Assalamualaikum Warahmatullahi Wabarakatuh 
Good morning.

  1. I am thankful to Allah the Almighty for the opportunity to address this distinguished gathering. I am particularly happy that this Forum is co-organised with my alma mater, Oxford University. The English philosopher John Locke had the idea that we all start off life as clean slates and are moulded into shape through education. And I, along with many other Malaysians, have a lot to be thankful to Oxford. Of the things that I learned, the one I particularly appreciate is the spirit of rigorous inquiry and the love of knowledge.
  2. Knowledge of economics and finance has strong roots in academic research. Theorists have been particularly important in laying the foundations for the behaviour of financial markets, while mathematicians, also known as ‘quants’, have been responsible for the growth of the modern financial industry. Well-known examples are the Nobel Laureates Fischer Black and Myron Scholes, whose options pricing model in the early 1970s spawned an entire financial derivatives industry. Both these gentlemen were also directors of Long-Term Capital Management, one of the early hedge funds that had to be bailed out almost exactly a decade before the spectacular failure of Lehman Brothers in 2008. A less famous name is 2 that of China-born David Li, whose mathematical work in 2000 led to the rapid growth of collateralised debt obligations or CDOs.

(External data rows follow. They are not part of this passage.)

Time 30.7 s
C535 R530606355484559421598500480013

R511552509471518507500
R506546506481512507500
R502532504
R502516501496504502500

Rightly or wrongly, Mr Li has been said to be partly responsible for the recent global financial meltdown. 
  3. Modern finance therefore heavily relies on scholarly research, research that can be said to be conducted in a largely value-free environment and then subsequently commercialised by investment banks. The primary driving force behind the derivative desks of these banks is profit. Larger questions of social good are either left to the workings of the market or else left unanswered. Even the moderating hand of government is by and large absent. Indeed, bankers stoutly defend their right to originate and distribute financial products without regulation, arguing that such regulation inhibits innovation and therefore the making of profits. 

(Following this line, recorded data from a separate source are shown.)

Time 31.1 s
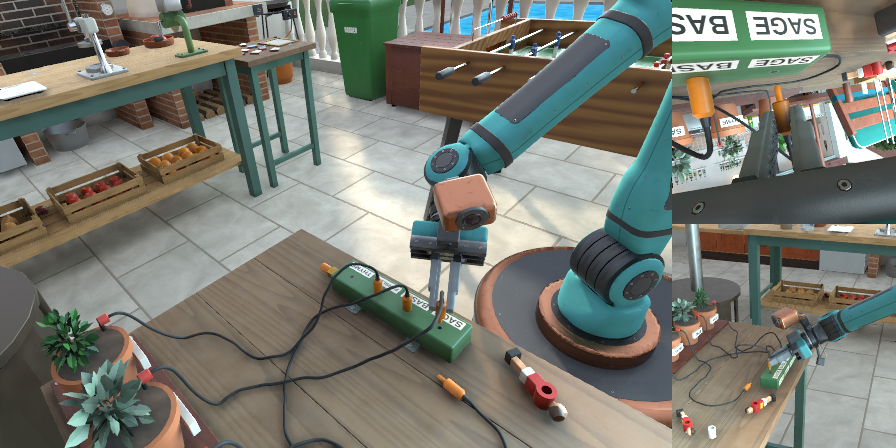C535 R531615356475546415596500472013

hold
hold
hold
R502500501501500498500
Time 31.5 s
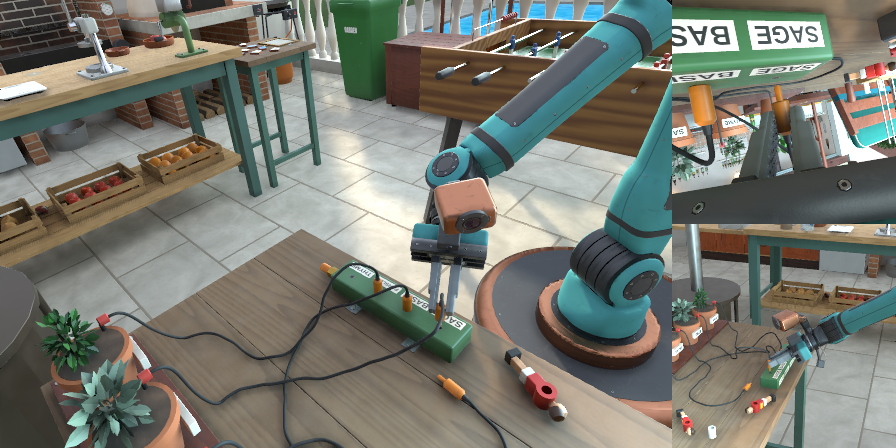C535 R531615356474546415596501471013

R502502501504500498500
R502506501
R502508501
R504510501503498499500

  4. slamic finance also intensively engages the services of scholars but takes a rather different tack. Rather than treat societal welfare as an after-thought, it is inbuilt into the instruments right from the start. The requirement for funds to be invested only in worthy businesses, to be based on risk-sharing and on real assets, and the prohibitions against interest and speculation, ensures that no financial product that can cause harm leaves the office. There is already a great deal of consumer protection in place even before regulatory overview takes place. 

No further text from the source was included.